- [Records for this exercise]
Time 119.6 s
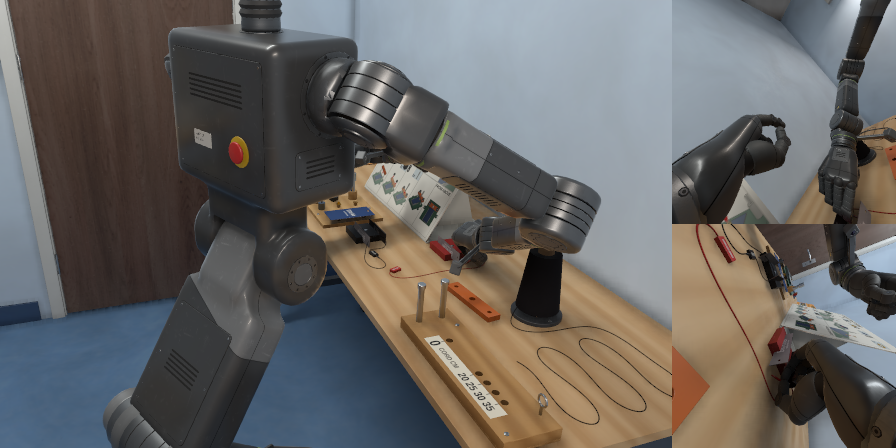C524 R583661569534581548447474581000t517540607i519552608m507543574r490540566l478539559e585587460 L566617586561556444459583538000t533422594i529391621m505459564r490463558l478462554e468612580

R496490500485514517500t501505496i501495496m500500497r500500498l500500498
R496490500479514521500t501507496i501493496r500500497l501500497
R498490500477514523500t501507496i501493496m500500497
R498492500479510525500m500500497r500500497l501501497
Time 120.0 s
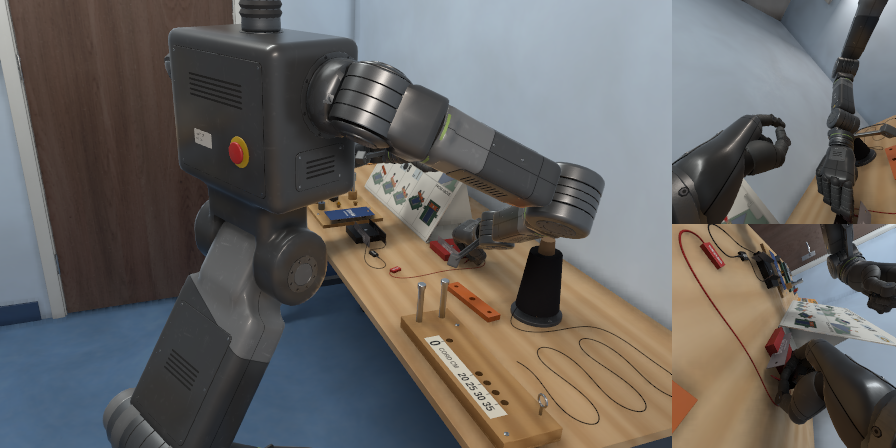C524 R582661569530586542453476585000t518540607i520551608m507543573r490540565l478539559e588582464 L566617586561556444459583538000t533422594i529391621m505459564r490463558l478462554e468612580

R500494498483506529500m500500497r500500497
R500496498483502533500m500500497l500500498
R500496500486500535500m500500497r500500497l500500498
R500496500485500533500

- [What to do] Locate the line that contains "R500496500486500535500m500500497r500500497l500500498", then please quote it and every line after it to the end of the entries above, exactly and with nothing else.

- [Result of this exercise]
R500496500486500535500m500500497r500500497l500500498
R500496500485500533500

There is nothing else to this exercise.